Discrete Dynamics in Nature and Society (Jan 2020)

Deep Learning-Based Amplitude Fusion for Speech Dereverberation

  • Chunlei Liu,
  • Longbiao Wang,
  • Jianwu Dang

DOI
https://doi.org/10.1155/2020/4618317
Journal volume & issue
Vol. 2020

Abstract

Read online

Mapping and masking are two important speech enhancement methods based on deep learning that aim to recover the original clean speech from corrupted speech. In practice, too large recovery errors severely restrict the improvement in speech quality. In our preliminary experiment, we demonstrated that mapping and masking methods had different conversion mechanisms and thus assumed that their recovery errors are highly likely to be complementary.

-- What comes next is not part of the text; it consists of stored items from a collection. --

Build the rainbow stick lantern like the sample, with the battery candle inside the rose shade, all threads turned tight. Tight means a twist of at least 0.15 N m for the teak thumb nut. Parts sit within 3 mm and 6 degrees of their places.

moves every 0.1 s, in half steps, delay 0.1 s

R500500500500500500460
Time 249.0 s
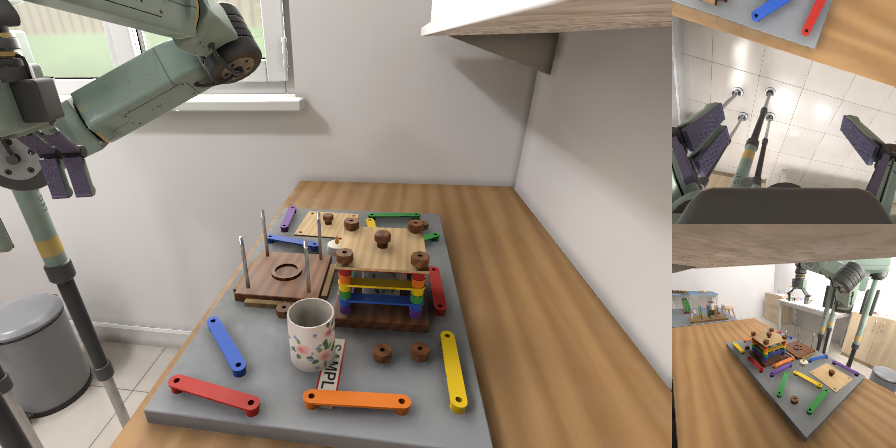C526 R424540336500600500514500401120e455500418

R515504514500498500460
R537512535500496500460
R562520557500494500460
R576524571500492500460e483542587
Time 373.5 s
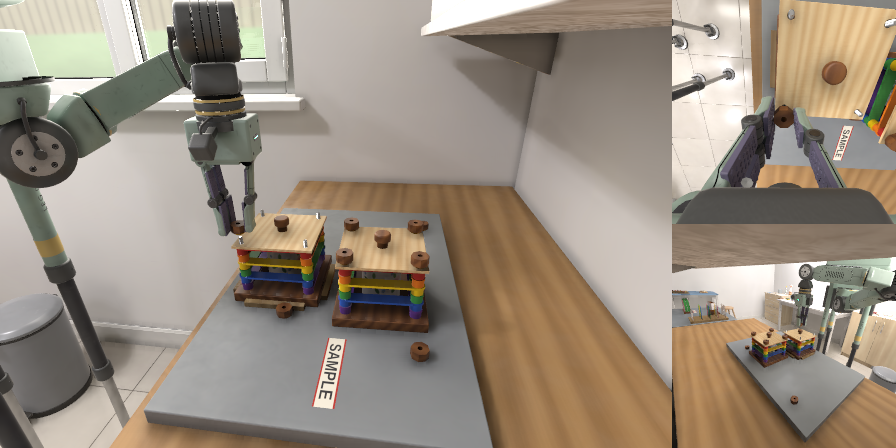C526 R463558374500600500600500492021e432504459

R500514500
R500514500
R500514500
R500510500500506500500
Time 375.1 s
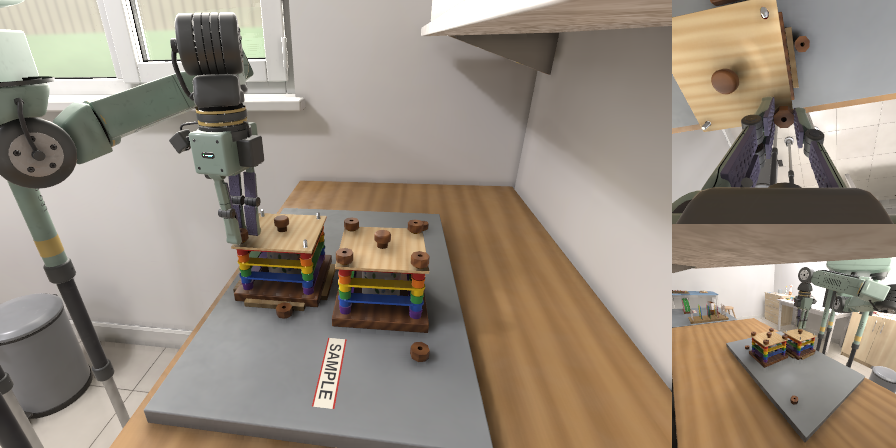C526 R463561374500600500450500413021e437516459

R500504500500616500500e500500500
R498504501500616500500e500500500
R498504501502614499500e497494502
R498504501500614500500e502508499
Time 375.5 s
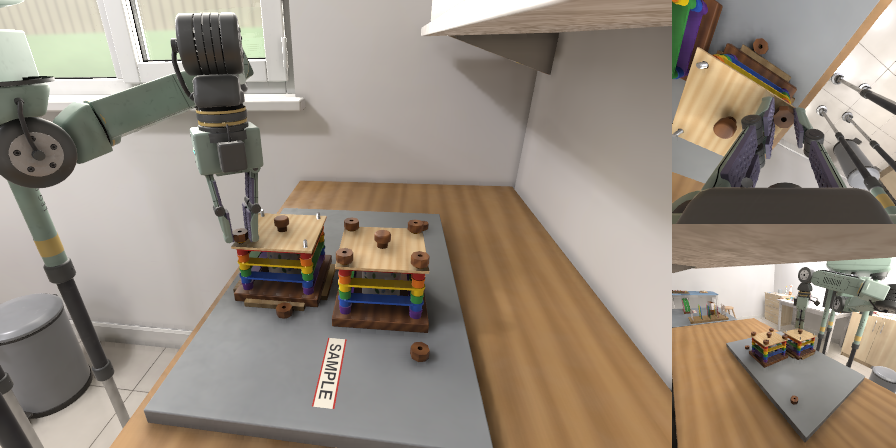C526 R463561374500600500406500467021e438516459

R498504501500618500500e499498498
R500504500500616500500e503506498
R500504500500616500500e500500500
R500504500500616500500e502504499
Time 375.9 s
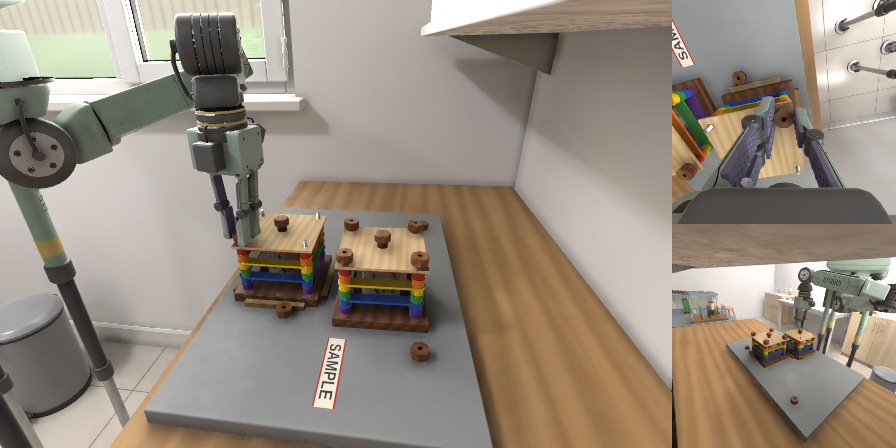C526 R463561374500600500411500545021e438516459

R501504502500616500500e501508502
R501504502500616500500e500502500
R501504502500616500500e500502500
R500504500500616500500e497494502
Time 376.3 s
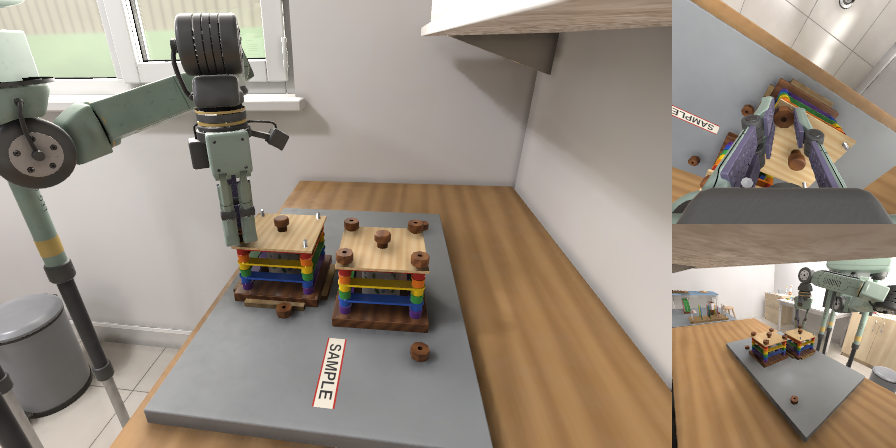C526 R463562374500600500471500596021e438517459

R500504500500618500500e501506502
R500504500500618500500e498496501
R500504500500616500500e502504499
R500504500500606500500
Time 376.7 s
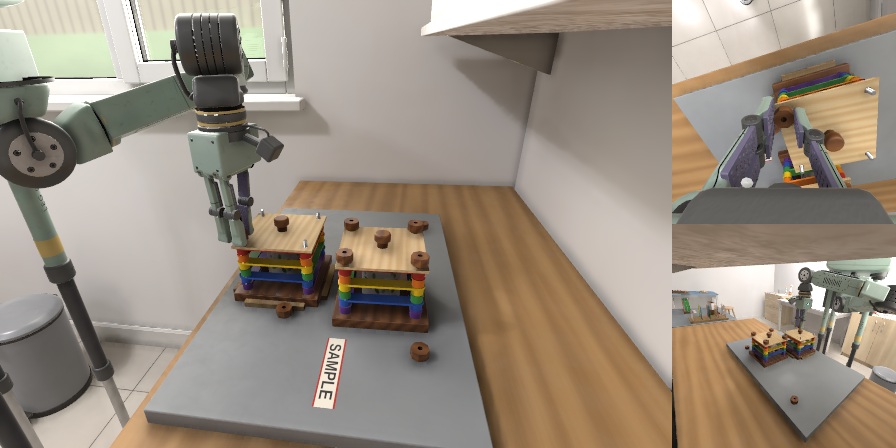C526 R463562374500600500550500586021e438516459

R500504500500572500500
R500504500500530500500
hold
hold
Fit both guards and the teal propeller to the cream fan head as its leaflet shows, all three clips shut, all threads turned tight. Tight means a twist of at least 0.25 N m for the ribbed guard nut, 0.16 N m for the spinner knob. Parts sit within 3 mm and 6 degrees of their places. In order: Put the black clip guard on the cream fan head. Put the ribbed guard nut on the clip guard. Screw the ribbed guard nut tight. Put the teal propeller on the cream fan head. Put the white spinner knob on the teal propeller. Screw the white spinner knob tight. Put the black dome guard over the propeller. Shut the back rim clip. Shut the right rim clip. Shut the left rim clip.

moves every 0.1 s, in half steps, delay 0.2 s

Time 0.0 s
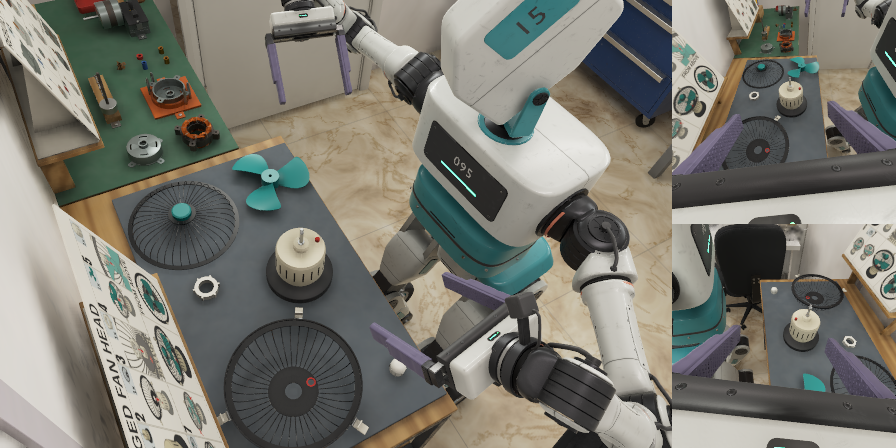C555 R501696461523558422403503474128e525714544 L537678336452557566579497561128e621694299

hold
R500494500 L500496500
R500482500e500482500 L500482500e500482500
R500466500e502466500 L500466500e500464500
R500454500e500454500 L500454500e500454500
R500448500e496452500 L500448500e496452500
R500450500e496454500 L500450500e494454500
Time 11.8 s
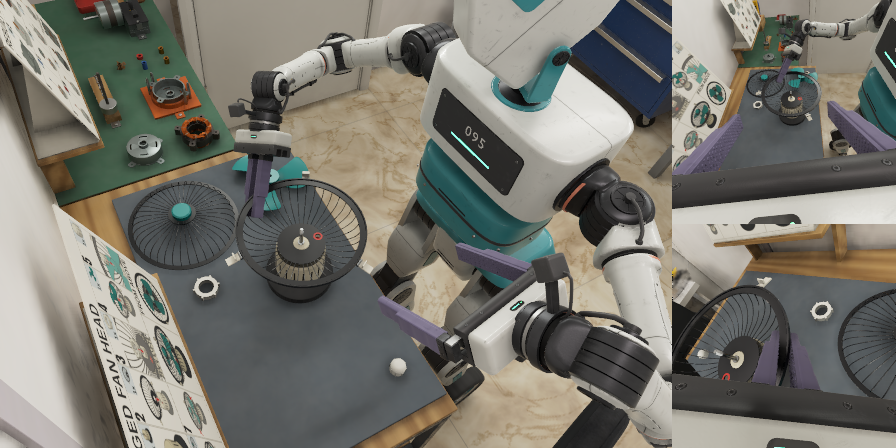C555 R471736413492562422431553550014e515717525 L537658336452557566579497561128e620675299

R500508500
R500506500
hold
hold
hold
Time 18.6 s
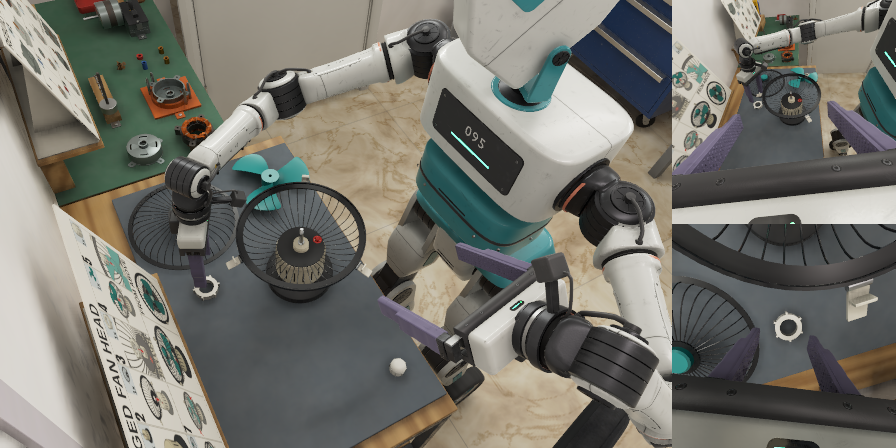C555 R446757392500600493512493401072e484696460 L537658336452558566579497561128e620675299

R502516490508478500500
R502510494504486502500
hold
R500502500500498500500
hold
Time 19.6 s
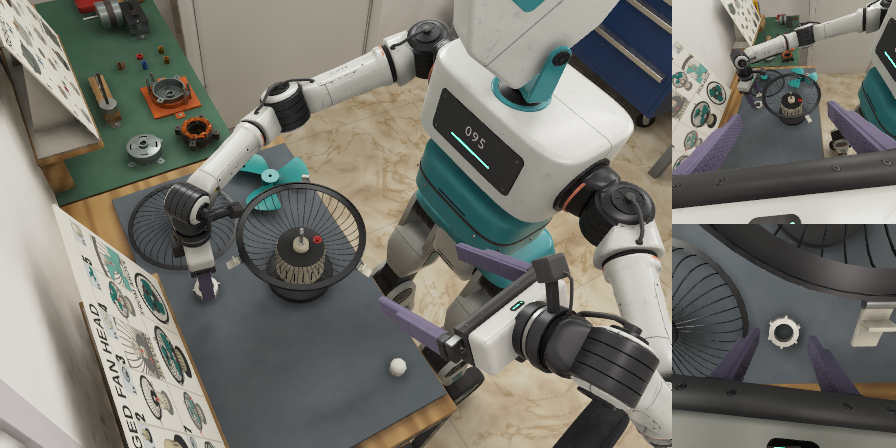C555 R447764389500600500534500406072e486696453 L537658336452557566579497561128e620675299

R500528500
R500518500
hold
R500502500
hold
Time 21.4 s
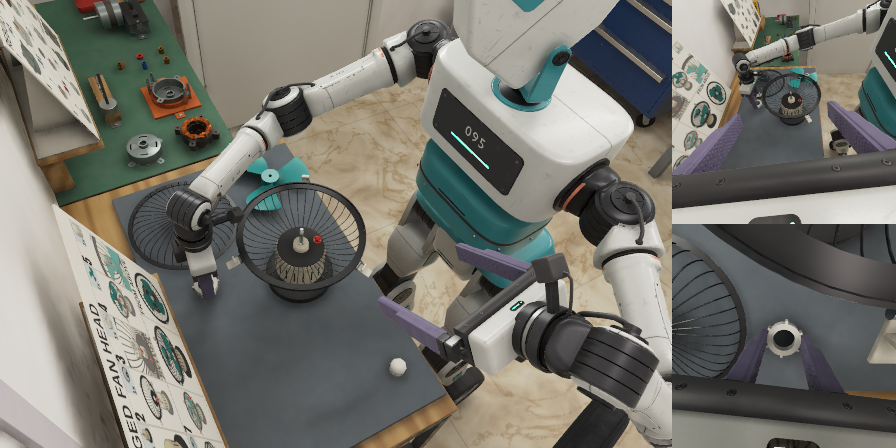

Also, the complementarity was validated accordingly. Based on the principle of error minimization, we propose the fusion between mapping and masking for speech dereverberation. Specifically, we take the weighted mean of the amplitudes recovered by the two methods as the estimated amplitude of the fusion method. Experiments verify that the recovery error of the fusion method is further controlled. Compared with the existing geometric mean method, the weighted mean method we proposed has achieved better results. Speech dereverberation experiments manifest that the weighted mean method improves PESQ and SNR by 5.8% and 25.0%, respectively, compared with the traditional masking method.